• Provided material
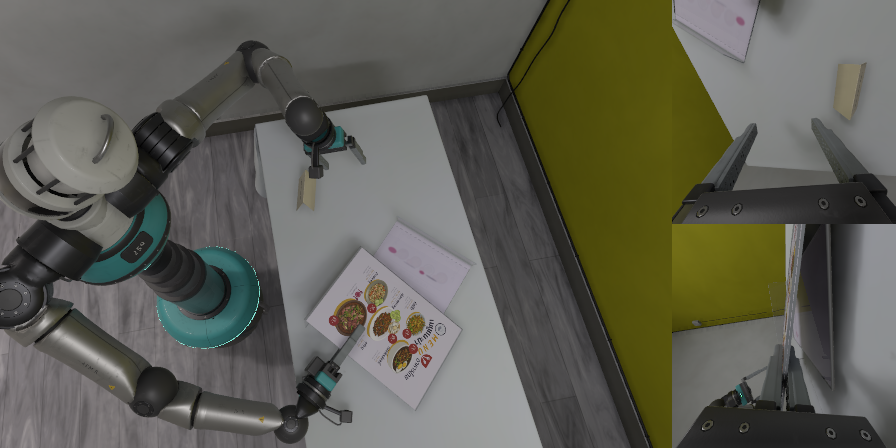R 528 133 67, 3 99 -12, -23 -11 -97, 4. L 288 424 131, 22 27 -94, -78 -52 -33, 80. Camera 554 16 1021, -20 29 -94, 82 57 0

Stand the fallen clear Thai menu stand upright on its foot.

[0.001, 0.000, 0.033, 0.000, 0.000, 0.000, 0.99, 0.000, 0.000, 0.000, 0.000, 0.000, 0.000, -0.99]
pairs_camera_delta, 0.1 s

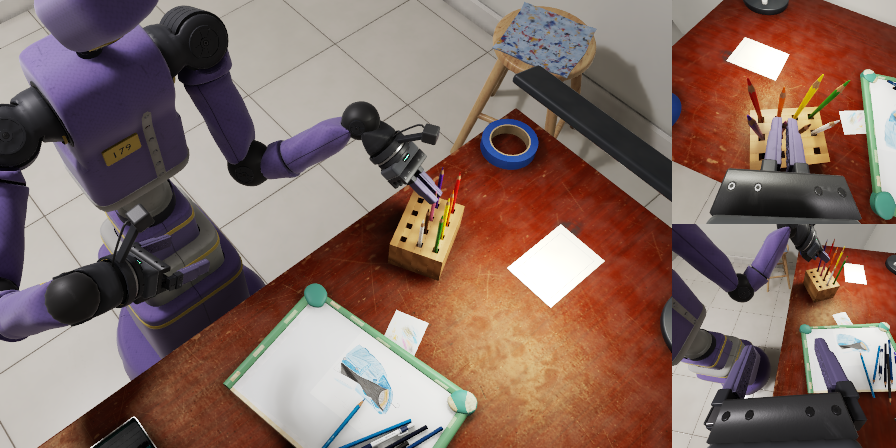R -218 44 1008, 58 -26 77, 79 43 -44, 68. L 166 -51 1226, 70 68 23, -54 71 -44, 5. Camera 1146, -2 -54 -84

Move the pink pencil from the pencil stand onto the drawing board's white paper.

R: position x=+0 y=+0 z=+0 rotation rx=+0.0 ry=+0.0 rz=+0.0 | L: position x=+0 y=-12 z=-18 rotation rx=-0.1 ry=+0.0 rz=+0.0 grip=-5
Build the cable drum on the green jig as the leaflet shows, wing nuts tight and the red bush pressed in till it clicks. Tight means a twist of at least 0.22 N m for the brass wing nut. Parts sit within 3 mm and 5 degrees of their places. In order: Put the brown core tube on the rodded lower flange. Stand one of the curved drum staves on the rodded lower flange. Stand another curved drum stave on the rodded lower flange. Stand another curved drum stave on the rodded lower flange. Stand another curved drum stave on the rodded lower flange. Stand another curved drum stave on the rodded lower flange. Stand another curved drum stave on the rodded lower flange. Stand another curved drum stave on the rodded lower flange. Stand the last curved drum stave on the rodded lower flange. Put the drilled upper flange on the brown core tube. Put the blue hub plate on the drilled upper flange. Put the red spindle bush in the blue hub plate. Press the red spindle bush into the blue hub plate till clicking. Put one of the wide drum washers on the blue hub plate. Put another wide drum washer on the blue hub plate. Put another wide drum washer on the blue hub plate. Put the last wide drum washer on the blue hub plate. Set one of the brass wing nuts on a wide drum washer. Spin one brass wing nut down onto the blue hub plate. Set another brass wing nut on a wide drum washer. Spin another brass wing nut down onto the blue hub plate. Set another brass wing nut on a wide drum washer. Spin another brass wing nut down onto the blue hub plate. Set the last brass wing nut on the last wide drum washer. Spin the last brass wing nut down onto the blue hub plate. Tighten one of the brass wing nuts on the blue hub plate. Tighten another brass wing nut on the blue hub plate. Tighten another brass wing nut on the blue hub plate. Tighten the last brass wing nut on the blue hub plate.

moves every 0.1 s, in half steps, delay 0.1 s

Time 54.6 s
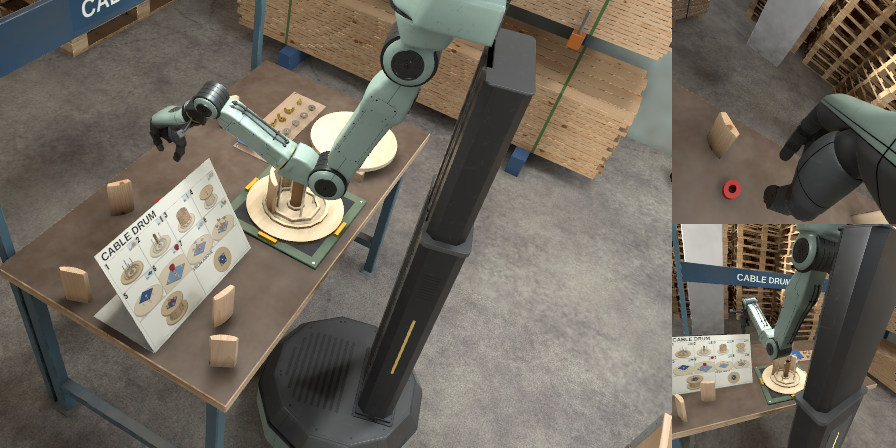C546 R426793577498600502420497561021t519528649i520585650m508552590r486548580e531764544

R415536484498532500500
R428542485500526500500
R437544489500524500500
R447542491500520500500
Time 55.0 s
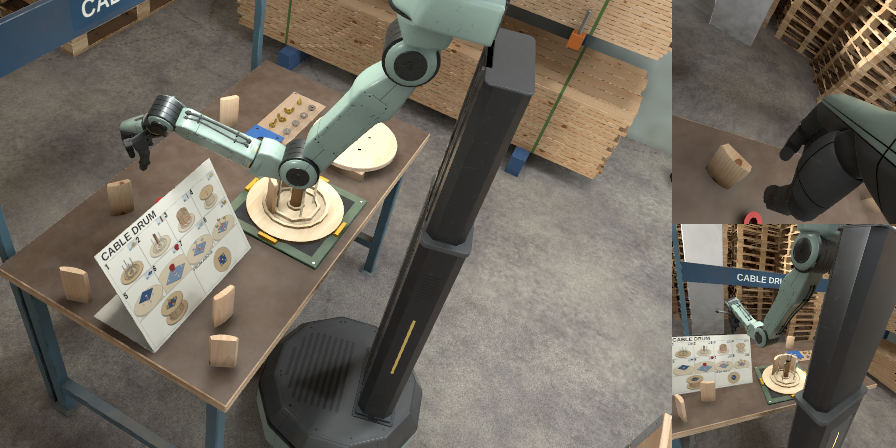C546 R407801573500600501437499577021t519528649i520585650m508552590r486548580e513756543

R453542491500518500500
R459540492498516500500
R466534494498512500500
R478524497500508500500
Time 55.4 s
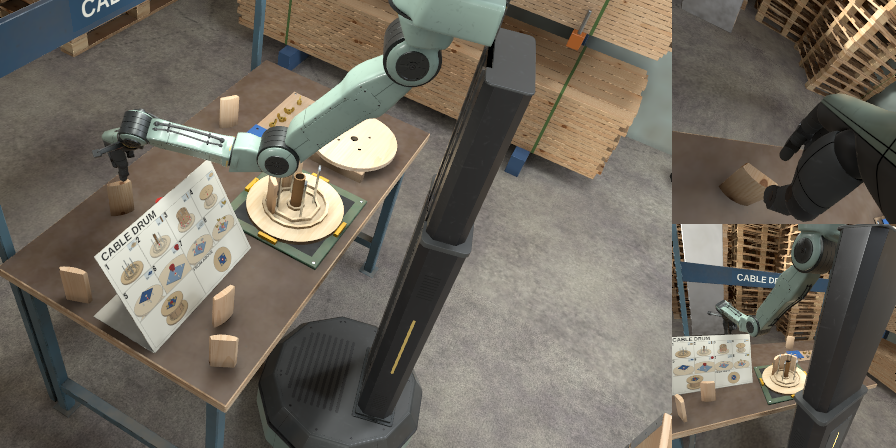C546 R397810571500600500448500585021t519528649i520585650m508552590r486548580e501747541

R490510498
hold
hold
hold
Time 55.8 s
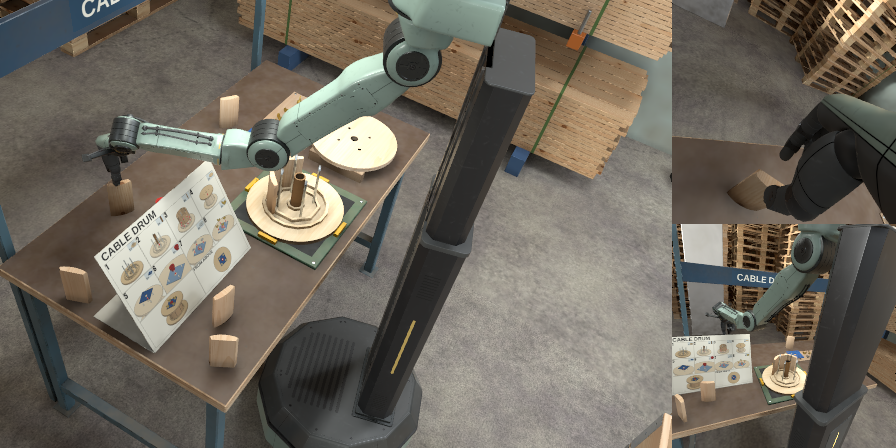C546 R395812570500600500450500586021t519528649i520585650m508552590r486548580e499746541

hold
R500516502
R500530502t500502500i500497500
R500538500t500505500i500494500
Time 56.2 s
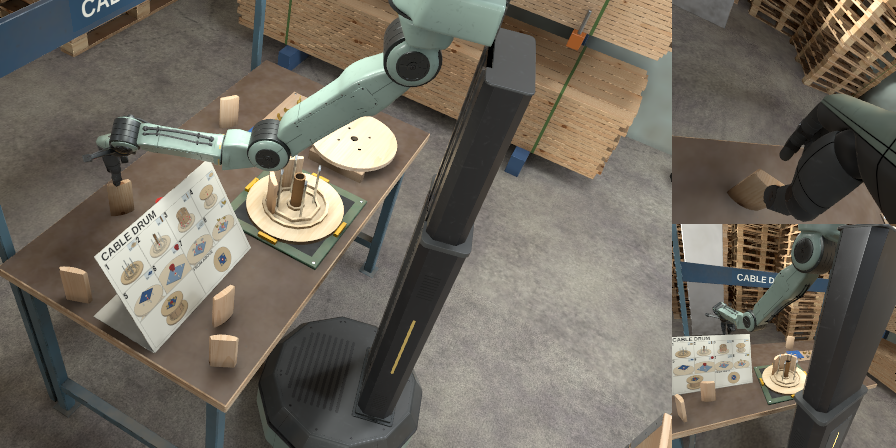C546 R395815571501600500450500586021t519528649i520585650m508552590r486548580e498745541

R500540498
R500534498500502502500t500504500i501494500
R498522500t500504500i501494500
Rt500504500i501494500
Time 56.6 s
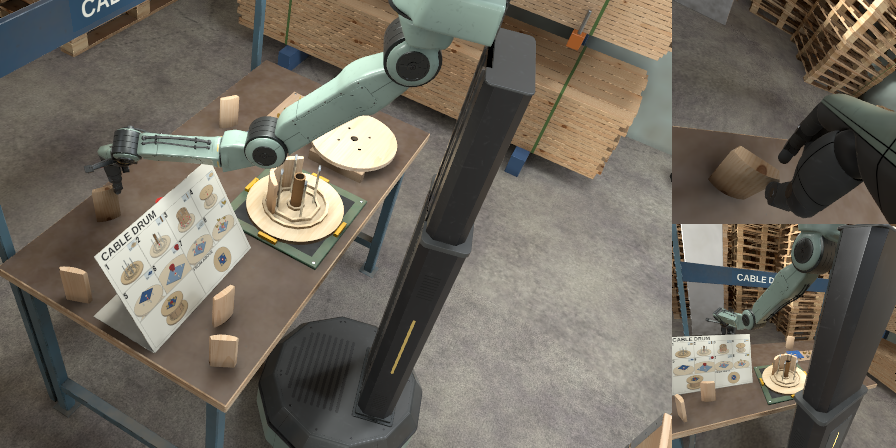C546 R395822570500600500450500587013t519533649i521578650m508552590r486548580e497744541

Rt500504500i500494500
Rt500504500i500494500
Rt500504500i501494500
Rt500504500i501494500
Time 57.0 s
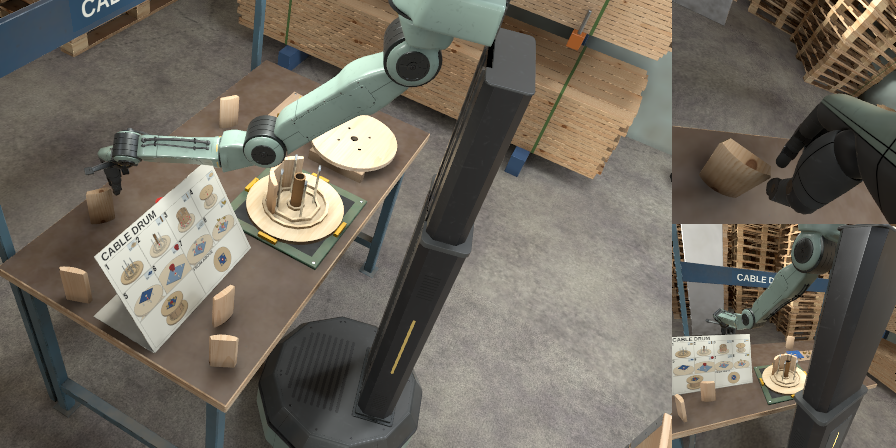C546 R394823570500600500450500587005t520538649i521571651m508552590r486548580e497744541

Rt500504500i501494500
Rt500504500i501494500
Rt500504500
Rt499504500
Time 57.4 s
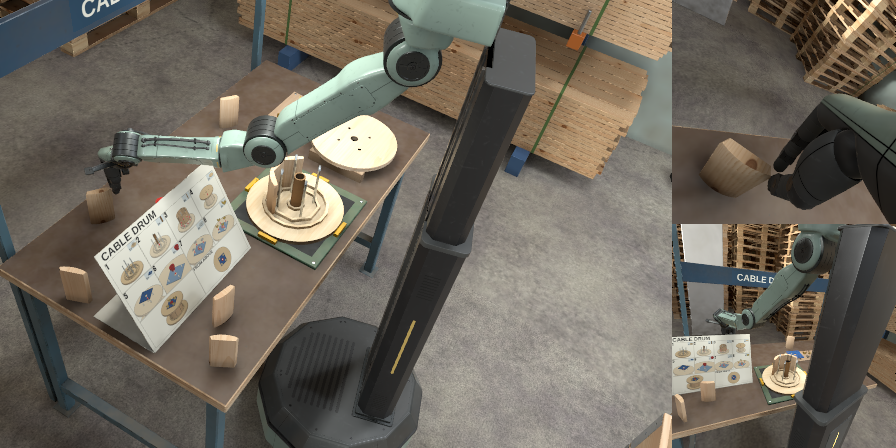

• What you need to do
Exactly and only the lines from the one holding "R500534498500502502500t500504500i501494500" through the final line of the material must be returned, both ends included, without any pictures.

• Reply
R500534498500502502500t500504500i501494500
R498522500t500504500i501494500
Rt500504500i501494500
Time 56.6 s
C546 R395822570500600500450500587013t519533649i521578650m508552590r486548580e497744541

Rt500504500i500494500
Rt500504500i500494500
Rt500504500i501494500
Rt500504500i501494500
Time 57.0 s
C546 R394823570500600500450500587005t520538649i521571651m508552590r486548580e497744541

Rt500504500i501494500
Rt500504500i501494500
Rt500504500
Rt499504500
Time 57.4 s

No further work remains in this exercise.